You will be notified by email from noreply@linqconnect.com - please make sure that you include an accurate email and physical address with your application to ensure you receive timely notification of the application status. If you do not have an email, a letter will be mailed to your home address.


What does a free meal include? Is it a different meal than what students paying full price get?

All students, regardless of their eligibility status (free, reduced, or paid), have access to the same menu options daily. The meals provided must meet the USDA's requirements, meaning all students, regardless of eligibility, must follow the same guidelines. A complete meal includes three out of the five components offered daily (milk, fruit, vegetable, grains, and meat/meat alternates). One of the selected components must be half a cup of fruit or vegetable.

Photo of Northshore's vegan chickenless shawarma wrap


We send meals from home, WHY should we apply for meal benefits?  

Applying for meal benefits is recommended, regardless of whether your student intends to eat school meals.  Qualifying for free or reduced-price meals not only provides meal options for your student when needed, but also allows fee waivers for your student. Some schools receive extra funding and resources based on the number of qualified students, potentially resulting in increased staffing and expansion of a universal free meal program to the entire school.


Did you know?

Our secondary schools now offer 6-7 vegetarian options daily, with 2-4 of those being vegan options.


How do School Meals Compare?

The purpose of the National School Lunch Program (NSLP) and School Breakfast Program (SBP) is to provide all students with affordable and nutritious meals during the school day. Administered by the USDA, these programs strive to enhance children's health, well-being, and academic performance.

To promote a balanced and nutritious diet, the NSLP and SBP adhere to guidelines that include essential nutrients while limiting unhealthy components. School meals must meet criteria for whole grains, protein, dairy, and vegetable sub-groups, as well as strict nutrient guidelines for calories, fat, saturated fat, and sodium. These guidelines ensure that students receive a variety of nutrients necessary for their growth, development, and overall well-being, making school meals the healthiest option for many Americans.

Furthermore, the USDA provides funding for a portion of each meal, allowing school districts to offer affordable meals, even for students who pay the full price.

So how do school meals compare to available fast-food options?

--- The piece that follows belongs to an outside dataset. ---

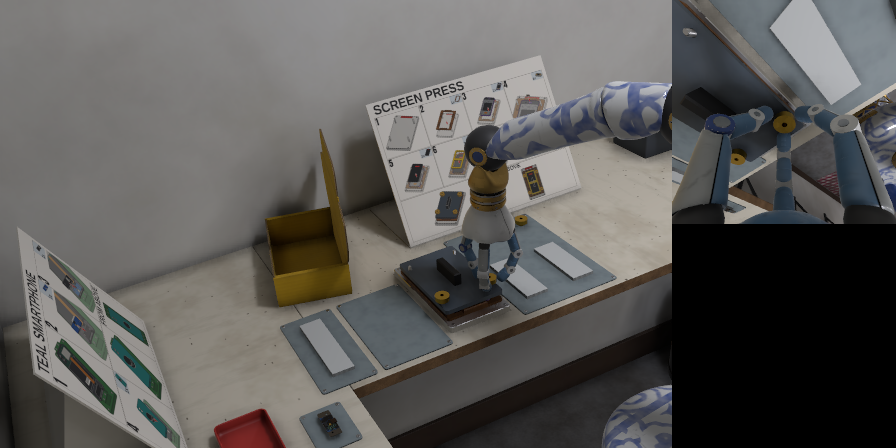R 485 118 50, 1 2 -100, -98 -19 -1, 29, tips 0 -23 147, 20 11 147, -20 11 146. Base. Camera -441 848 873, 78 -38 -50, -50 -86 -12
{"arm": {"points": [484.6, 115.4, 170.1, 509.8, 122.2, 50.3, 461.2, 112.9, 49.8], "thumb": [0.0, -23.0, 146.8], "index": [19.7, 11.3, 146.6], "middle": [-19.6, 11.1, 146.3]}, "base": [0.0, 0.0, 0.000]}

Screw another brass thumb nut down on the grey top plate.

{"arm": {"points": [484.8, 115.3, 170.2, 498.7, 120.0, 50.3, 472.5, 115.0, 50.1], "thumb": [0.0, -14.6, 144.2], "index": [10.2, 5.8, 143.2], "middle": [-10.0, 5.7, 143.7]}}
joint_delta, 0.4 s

NSD School Lunch Fast Food Options
27% fewer calories More calories
30% less fat More fat
29% less saturated fat More saturated fat
23% less sodium More sodium
46% less sugar More sugar
254% more fiber Less fiber
More vitamins Less vitamins
More minerals Less minerals
More food Less food
Less expensive 261% more expensive
$4.00 $10.45



Did you know?

Well-known retail manufacturers that work with schools create specially formulated versions of retail favorites like breakfast cereals, for school meal programs. These products usually have more whole grains, less sugar and less sodium than their retail versions.